Covering the Goulburn and Murray valleys

Renters suffering

Low-income renters in Shepparton are suffering from severe housing stress, new research has revealed.

DARREN LINTON February 7, 2013 4:10am

Low-income earners in Shepparton are suffering severe housing stress, with the percentage of income spent on accommodation reaching as much as 53 per cent of weekly earnings.

Tenants Union of Victoria said spending 30 per cent or more of household income on rent was considered an indicator of housing stress.

Its recently released Regional Affordability Bulletin found a single recipient of the Centrelink’s Austudy allowance would have 53.5 per cent of their income soaked up renting a one-bedroom flat in Shepparton.

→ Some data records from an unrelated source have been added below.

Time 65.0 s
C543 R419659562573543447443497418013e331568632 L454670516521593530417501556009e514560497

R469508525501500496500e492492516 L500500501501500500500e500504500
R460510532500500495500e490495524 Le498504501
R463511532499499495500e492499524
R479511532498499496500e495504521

A single jobseeker on Newstart would spend almost 46 per cent of their income.

A single Newstart recipient sharing a two-bedroom flat would be a little better off, but would still spend 35 per cent of income on rent, while a single pensioner would spend 32 per cent.

Housing stress was equally high for a couple on benefits with two children (35.6 per cent), but housing is significantly more affordable for the same grouping on either average weekly earnings (17 per cent) or a minimum wage (27.8 per cent).

The consequence of spending more than 30 per cent of earnings on housing is this expense then puts the individual or family income below the poverty line.

Tenants union policy worker Mike Williams said the figures showed the true extent of regional Victoria’s rental affordability problem.

‘‘A decade ago 80 per cent of rental properties in regional areas would be considered affordable according to the government’s own Rental Report,’’ he said.

‘‘Today, the figure is just 56 per cent.

‘‘Jobseekers, pensioners and students in regional areas should call on the Commonwealth Government to increase the rate of rental assistance, which is woefully inadequate.’’

Mr Williams said the Victorian Government should also announce its plans to increase affordability for renters in the regions where jobs and essential services were lacking.

‘‘With increasing public housing waiting lists in regional areas, urgent action is required to address demand for public housing assistance from renters who cannot afford to stay in the private market,’’ he said.